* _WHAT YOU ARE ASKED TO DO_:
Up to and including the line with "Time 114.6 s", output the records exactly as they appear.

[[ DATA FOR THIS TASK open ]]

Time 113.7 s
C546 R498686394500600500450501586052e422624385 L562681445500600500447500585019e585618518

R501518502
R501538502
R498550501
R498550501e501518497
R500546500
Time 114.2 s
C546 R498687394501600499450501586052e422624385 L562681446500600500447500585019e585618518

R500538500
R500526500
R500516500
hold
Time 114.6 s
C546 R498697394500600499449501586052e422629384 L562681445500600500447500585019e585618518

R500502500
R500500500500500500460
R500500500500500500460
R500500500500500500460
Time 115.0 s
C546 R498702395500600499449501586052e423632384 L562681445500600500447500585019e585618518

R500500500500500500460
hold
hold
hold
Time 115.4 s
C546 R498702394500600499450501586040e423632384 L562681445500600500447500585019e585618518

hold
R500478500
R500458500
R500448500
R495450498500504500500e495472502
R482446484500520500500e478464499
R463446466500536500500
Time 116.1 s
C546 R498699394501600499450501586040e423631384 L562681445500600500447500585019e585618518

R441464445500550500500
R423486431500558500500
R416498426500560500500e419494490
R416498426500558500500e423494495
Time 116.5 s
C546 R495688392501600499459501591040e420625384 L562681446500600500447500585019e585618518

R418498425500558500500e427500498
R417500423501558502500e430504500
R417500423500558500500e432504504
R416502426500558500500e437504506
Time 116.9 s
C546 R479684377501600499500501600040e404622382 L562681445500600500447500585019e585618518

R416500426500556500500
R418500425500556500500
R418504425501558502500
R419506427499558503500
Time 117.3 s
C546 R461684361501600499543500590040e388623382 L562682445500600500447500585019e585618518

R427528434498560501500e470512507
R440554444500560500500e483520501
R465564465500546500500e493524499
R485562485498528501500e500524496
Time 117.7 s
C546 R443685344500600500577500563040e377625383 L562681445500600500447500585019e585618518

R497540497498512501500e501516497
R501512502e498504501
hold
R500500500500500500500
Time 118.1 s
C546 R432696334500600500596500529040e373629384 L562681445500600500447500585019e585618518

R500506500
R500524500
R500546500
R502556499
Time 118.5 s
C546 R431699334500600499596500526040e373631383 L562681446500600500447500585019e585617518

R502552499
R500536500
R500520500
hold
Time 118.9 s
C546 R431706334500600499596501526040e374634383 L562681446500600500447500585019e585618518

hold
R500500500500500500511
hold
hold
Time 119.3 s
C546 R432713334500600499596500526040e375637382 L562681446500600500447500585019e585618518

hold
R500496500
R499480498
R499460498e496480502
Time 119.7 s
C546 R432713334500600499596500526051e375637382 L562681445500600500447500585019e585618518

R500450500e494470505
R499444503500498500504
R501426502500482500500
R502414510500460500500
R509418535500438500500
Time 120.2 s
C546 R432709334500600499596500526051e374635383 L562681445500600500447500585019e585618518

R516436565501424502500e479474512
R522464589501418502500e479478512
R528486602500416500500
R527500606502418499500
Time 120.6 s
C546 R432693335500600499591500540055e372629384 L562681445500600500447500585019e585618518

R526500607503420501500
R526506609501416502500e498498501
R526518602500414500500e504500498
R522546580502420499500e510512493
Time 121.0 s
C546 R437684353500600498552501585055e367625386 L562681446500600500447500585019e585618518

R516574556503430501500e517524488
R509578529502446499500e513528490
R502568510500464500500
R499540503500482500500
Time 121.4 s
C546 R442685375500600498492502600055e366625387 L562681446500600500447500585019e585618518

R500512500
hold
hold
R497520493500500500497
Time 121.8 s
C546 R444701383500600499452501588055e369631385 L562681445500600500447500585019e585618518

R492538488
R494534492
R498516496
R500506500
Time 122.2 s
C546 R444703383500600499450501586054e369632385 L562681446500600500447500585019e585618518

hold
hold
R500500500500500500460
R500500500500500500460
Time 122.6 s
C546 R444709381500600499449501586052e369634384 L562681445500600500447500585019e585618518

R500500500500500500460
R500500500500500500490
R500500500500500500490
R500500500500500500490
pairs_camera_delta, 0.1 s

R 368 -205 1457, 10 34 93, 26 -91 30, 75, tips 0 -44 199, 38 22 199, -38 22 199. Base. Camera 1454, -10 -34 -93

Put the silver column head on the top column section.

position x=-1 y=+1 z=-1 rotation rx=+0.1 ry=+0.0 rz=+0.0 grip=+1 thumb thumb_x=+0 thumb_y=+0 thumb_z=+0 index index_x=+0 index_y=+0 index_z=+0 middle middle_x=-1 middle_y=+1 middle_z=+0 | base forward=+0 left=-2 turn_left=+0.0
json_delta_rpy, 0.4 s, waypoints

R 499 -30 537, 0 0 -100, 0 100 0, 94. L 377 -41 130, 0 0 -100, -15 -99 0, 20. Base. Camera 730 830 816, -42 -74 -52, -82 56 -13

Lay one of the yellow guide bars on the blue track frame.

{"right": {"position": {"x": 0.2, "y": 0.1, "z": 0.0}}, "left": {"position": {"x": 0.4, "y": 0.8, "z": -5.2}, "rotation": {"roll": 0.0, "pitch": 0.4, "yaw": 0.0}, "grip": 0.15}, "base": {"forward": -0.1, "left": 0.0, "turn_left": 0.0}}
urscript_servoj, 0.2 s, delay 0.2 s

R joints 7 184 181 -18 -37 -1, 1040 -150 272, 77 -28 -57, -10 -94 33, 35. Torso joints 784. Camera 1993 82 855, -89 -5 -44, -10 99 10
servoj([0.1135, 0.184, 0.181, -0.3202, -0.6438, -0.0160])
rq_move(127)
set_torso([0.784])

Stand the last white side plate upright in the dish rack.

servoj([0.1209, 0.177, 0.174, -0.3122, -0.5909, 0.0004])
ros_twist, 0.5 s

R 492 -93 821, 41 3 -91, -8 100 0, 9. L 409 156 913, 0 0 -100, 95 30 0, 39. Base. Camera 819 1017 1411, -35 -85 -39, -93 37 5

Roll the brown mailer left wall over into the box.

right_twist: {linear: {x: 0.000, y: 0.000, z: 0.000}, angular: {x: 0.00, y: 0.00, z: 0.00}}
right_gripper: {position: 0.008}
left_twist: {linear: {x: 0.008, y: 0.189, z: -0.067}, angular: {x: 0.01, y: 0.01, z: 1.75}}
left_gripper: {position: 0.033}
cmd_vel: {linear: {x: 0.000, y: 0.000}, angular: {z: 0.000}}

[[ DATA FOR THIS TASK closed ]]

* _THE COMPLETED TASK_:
Time 113.7 s
C546 R498686394500600500450501586052e422624385 L562681445500600500447500585019e585618518

R501518502
R501538502
R498550501
R498550501e501518497
R500546500
Time 114.2 s
C546 R498687394501600499450501586052e422624385 L562681446500600500447500585019e585618518

R500538500
R500526500
R500516500
hold
Time 114.6 s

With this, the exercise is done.